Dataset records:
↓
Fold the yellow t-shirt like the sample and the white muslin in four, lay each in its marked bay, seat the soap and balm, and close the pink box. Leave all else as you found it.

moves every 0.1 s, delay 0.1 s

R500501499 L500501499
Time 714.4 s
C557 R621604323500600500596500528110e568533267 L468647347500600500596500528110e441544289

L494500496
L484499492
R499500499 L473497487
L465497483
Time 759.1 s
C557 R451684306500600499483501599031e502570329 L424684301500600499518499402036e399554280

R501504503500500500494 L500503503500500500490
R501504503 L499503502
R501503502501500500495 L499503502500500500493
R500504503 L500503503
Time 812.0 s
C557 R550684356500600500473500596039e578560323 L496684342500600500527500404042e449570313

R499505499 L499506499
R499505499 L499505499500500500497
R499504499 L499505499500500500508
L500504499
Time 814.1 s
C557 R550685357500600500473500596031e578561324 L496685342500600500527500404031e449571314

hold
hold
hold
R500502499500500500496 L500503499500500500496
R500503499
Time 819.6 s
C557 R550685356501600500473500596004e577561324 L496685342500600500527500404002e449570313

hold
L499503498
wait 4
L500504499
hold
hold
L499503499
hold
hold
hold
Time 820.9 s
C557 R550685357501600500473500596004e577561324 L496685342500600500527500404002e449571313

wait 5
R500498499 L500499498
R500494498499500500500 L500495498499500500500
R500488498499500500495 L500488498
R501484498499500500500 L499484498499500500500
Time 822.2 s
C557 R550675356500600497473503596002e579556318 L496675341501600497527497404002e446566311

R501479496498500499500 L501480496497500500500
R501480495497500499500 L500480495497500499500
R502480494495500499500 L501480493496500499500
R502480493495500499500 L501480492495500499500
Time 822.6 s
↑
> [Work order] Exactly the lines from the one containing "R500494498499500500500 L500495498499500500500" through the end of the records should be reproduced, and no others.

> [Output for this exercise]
R500494498499500500500 L500495498499500500500
R500488498499500500495 L500488498
R501484498499500500500 L499484498499500500500
Time 822.2 s
C557 R550675356500600497473503596002e579556318 L496675341501600497527497404002e446566311

R501479496498500499500 L501480496497500500500
R501480495497500499500 L500480495497500499500
R502480494495500499500 L501480493496500499500
R502480493495500499500 L501480492495500499500
Time 822.6 s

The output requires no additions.